The rapid evolution of AI models—specifically the recent releases of GPT-5.3 Codex and Claude 4.6—has sparked a significant shift in how digital leaders think about work. A recent essay by Matt Shumer, Something Big Is Happening, has been making the rounds because it highlights a transition from AI that assists to a system that finishes. Shumer notes that these models are moving past simple execution toward a level of judgment and taste that was previously reserved for humans.
For health system marketers and digital leaders, this isn’t just about a smarter chatbot. It is a fundamental change in what your Digital Experience Platform (DXP) can actually do. We are paying close attention to how this shift bridges the gaps in transactional experiences where patients typically encounter friction.
From Task-Based to Goal-Oriented AI
Most AI in healthcare today is reactive: you prompt it, and it generates a result. What’s cool about the current shift is the move toward Agentic AI. This is goal-oriented. Instead of waiting for a command, an agent can plan and execute multi-step workflows.
In a DXP context, this means moving toward systems that don’t just host content but coordinate the patient journey. While we aren’t seeing health systems hand over the keys to autonomous agents just yet, the major platforms are building the infrastructure to make this possible.
What We’re Watching in the DXP Market
We are tracking how the leading platforms are re-architecting their cores for this agentic future. Here is what stands out:
- Optimizely and Opal: Optimizely Opal is focusing on agent orchestration. We’re particularly interested in how agents can now autonomously query content structures within the Optimizely Graph to identify which care-finding content is converting best and propose data-driven variations without a human needing to run a manual audit.
- Adobe and the Experience Platform Agent Orchestrator: Adobe Experience Platform is positioning their agent as a reasoning engine. Their Audience Agent can analyze first-party data from your CRM to find specific patient groups—like those who searched for a specialist but didn’t book—and then autonomously build that audience and trigger a follow-up journey.
- Sitecore and Sitecore Stream: Sitecore Stream focuses on brand and clinical safety. Their Agentic Studio uses brand kits to ensure that any automated content or patient interaction remains compliant with your specific clinical tone-of-voice. For a $2B+ health system, this level of governance is the floor, not the ceiling.

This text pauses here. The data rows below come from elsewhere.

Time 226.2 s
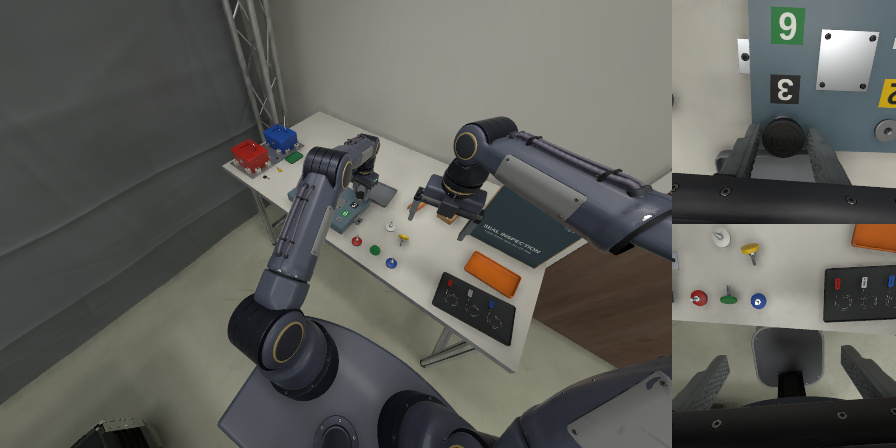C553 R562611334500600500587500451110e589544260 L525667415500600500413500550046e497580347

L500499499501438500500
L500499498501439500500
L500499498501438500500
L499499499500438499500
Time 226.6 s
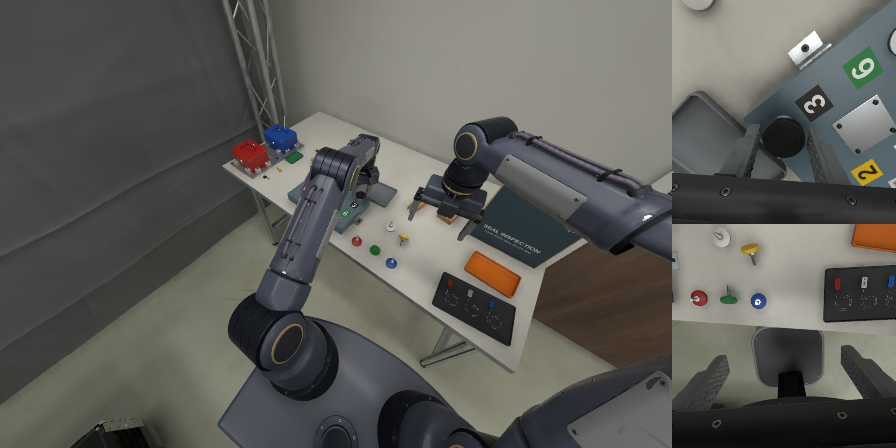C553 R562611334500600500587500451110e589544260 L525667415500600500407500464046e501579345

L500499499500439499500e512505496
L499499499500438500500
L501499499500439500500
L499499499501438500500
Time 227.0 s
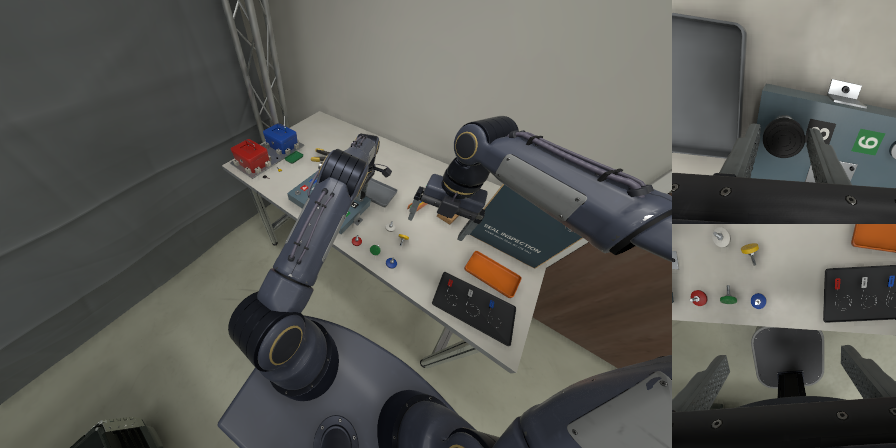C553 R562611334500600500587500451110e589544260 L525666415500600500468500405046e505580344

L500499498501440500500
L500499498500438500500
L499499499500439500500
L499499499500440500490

- Acquia and Acquia Source: Acquia AI is embedding agents directly into their SaaS CMS to solve bottlenecks. Their Site Builder Agent allows teams to create multi-page campaign sites from a creative brief in hours, while their Web Governance Agent autonomously identifies and fixes accessibility and compliance issues.

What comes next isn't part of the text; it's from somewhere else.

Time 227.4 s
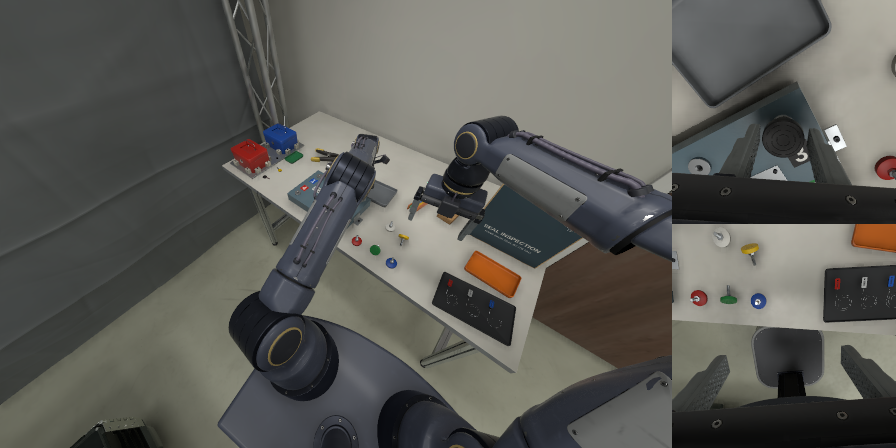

The Clinical Core: Connecting the EHR
An agent is only as smart as the data it can see. For these workflows to matter in healthcare, they must connect to the Electronic Health Record (EHR). We are continuing to see and help clients execute the shift toward HL7 FHIR and SMART on FHIR as the standard.
- Secure Environments: Platforms like Adobe use Healthcare Shield to ingest ePHI directly from systems like Epic or Cerner into a HIPAA-ready environment. This allows agents to “reason” across clinical data—identifying care gaps and triggering outreach—without compromising security.

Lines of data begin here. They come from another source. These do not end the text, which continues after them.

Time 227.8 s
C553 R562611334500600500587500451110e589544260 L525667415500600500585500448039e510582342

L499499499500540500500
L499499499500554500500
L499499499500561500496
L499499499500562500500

- Real-Time Scheduling: We are watching how platforms pull real-time scheduling data into their AI layers. This allows an agent to see a last-minute cancellation in the EHR and immediately prioritize that slot in the “Find a Doctor” results on the public site.
- Seamless Handoffs: Integration with portals like Epic MyChart ensures that a patient can move from the public site to the secure portal with their context intact, making the transition to booking as frictionless as possible.
How We Deliver
At Modea, we don’t view these developments as flashy experiments. We see them as a way to work smarter and faster for you. We are actively incorporating these types of evolving models into our own internal delivery workflows—using them to bypass manual bottlenecks in technical architecture and project management.
This allows our human experts to stay focused on high-level strategy and the operational stability your system requires. We aren’t here to add to the word soup of AI hype; we are here to help you use machine power as a multiplier for your team, solving the friction points that directly impact your margin.
The models are getting smarter. The goal now is to ensure your DXP and data infrastructure are ready to support these goal-oriented workflows as they become viable.